January 18, 2007
Does anyone know where I can get my hands on a cannon that’s suitable for launching 140 pound adult males? If so, just shoot me a quick email outlining the details. Thanks.
Maybe those first few lines gave it away, I really don’t know. But just in case they didn’t, let me bring you up to speed—Jared’s on my schnit list. If you’re curious about the events that led to this spousal classification, then read on my friends. Read on.
Until we settle into a place of our own, we’re living in a house that’s completely furnished. It’s a total bonus, considering the fact that the bulk of our own furniture has either come from Ikea, Target, yard sales, or generally sketchy circumstances. For example, we once bought a couch and a love seat, brand new, for five hundred dollars. We bought them from Dallas Furniture Warehouse—you know, the kind of store that had the same faded GRAND OPENING sign hanging in the front window for three and a half years.
After we paid for the furniture, we were like, “Hey.
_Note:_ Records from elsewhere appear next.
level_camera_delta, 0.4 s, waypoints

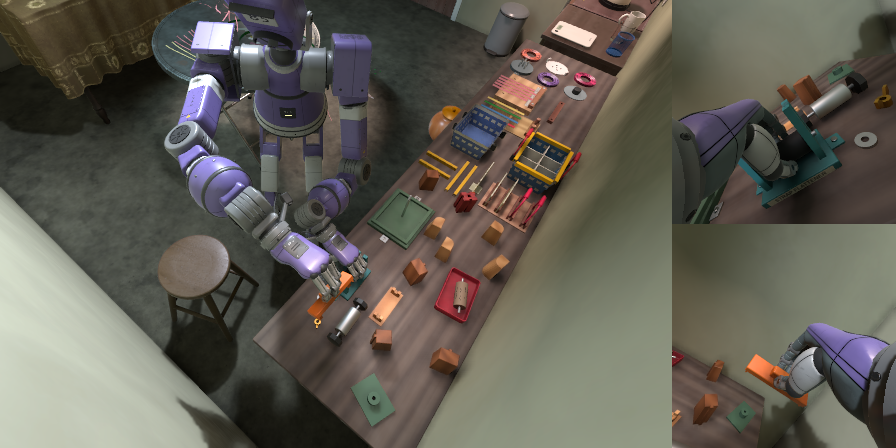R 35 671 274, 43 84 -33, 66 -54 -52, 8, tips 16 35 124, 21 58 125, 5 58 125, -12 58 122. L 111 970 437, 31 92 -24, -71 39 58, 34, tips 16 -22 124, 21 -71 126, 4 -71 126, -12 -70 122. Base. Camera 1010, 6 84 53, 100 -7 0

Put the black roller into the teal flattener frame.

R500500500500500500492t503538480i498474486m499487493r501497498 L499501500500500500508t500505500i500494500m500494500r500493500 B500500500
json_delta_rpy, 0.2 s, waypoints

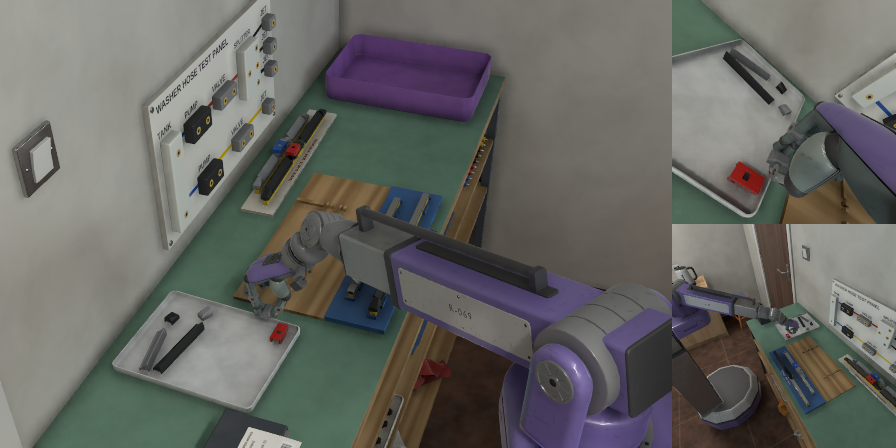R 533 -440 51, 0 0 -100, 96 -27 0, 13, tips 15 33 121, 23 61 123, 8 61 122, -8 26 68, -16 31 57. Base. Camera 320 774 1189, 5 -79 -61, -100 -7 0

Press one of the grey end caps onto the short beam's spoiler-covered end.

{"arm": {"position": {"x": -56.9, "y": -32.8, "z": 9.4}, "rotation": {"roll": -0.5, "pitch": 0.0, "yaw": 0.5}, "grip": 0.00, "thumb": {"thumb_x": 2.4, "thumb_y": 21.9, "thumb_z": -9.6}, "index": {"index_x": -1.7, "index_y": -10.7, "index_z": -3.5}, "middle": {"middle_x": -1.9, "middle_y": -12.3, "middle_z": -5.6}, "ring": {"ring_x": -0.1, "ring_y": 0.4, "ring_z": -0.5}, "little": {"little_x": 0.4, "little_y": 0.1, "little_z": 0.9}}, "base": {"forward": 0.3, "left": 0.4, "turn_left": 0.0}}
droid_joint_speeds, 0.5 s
You gave us an awesome deal on this furniture. How can you sell stuff for this cheap and still make money?” The salesman stalled in answering our question as his eyes fearfully widened. Then he slowly looked over each shoulder—you know—just to make sure there weren’t any cops listening, and he was like, “I can’t tell you how we get our stuff, but if you want a deal on some coffee tables, come back next Tuesday at nine-thirty…PM.”
We went home and promptly cancelled that credit card.
Maybe the furniture was stolen, maybe not. But either way, the couch kind of sucked. It was totally squeaky, and the arm fell off of it when we moved four blocks a few years ago. We left the set in Texas with our friends Matt and Shayli—lucky dogs. And right now, if they’re reading, I’d like to let them know that we claim absolutely no responsibility for any accidents that occur as a result of using that crappily made furniture. If the couch has fleas, smells like onions, or falls to pieces when your ninety pound Grandma sits down, then take it up with John and Carl and the Dallas Furniture Warehouse, not us.
The bottom line is this…with the exception of our bed, every piece of furniture that we own stinks. So living in a nicely furnished place is riveting, captivating, exciting, and just plain awesometronic. The only problem we’ve come across so far is the bed. We’ve been reduced from our queen sized pillow top to a full-size mattress that was produced in—oh, I don’t know—1904?
It’s small, it’s cramped, and it has a divot in the middle that tends to bring the Grand Canyon to mind. And seriously folks, I don’t care if you’re thinner than a damn piece of angel hair spaghetti, a full size bed is not suitable for two grown adults—especially a full sized bed with a divot.
You see, the divot in this mattress is only large enough for one of us to land in, leaving the displaced spouse with two options: 1) Sleep on top of the spouse in the divot; or 2) Fall asleep while balancing on the uphill portion—or edge—of the bed.
Jared is a total divot hog. Last night—and every night that we’ve been here for that matter—he’s settled into the divot, staunchly refused to move, and gotten very, very angry any time I’d accidentally roll into his coveted dent. And last night, around 3:30, I rolled into his divot for the very last time. You see, I lost my balance from my perch on the edge of the bed, rolled into his sunken space, and in one sleepy motion Jared pushed me off the bed, into the air, and onto the floor.
Yes, I fell out of bed. Well no—I was pushed out of bed, and dang y’all, 150 pounds hitting wall-to-wall carpet is louder than loud.
So, this new turn of events leaves me—the displaced spouse—with two options: 1) Sleep on the couch; or 2) Get rid of Jared and officially make the divot my territory.
So seriously, does anyone know where I can get my hands on a circus cannon?